Not only their answer was “yes”, but since they were so scared of home prices becoming more and more unaffordable they even rushed to pay in full for apartments that more often than not the real estate developer had not even started to build yet. Remember what I mentioned above, culturally speaking not owning an apartment often translates to not being able to marry and start a family in China. Combine these 2 factors with real estate developers’ unbelievable greed in seeing such an overwhelming demand from hundreds of millions of people (plus foreign investors) and you have the perfect setup for a disastrous real estate bubble. These developers even started using the money from the apartments they sold on paper to purchase more land to sell more apartments on paper rather than developing those they were bound to deliver.
As if what I described above wasn’t enough already, China’s economic growth started to slow down already before 2020 and the events that followed derailed any expansion plan corporations already had. As a consequence, white-collar jobs across every sector started to be cut at the same time when the highest number of Chinese graduates ever entered the job market. From Chinese universities alone ~10M people graduate every year, on top of this, you now have the wave of the “turtles” who after living the American or UK college dream are now coming back home since they cannot afford to live in those countries for too long without job income (and their families in China cannot afford to subsidize them anymore).
Why are these categories of people literally debt slaves now? Pretty simple, the homes they purchased are now worth significantly less and there is hardly the chance they will see prices recovering to the peak in their lifetime realistically. Don’t be misled by the official numbers, if you go to the mainland now and bid 40-50% below the last transaction price in many major cities the sellers will be more than happy to sell.
What happens when an incredibly leveraged asset loses so much value?
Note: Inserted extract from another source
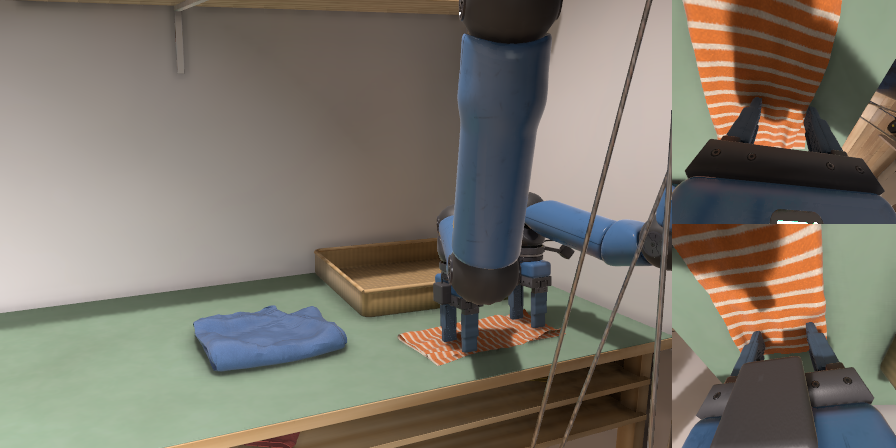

Well, you are screwed, because your debts remain to be paid at the level set in the original agreement. What happens when your apartment, already fully paid, is not even delivered? Not only do you have to pay your monthly mortgage, but also you will have to pay rent to live in a different apartment, losing any chance to put aside any savings.
Conclusion
I hope this article today helps everyone still living the (debt-fueled) dream in the US and Europe to open their eyes to the dangers they are facing and make sure they cash out their gains in time to be debt-free (or at least to make their debt sustainable in the long term) before it’s too late.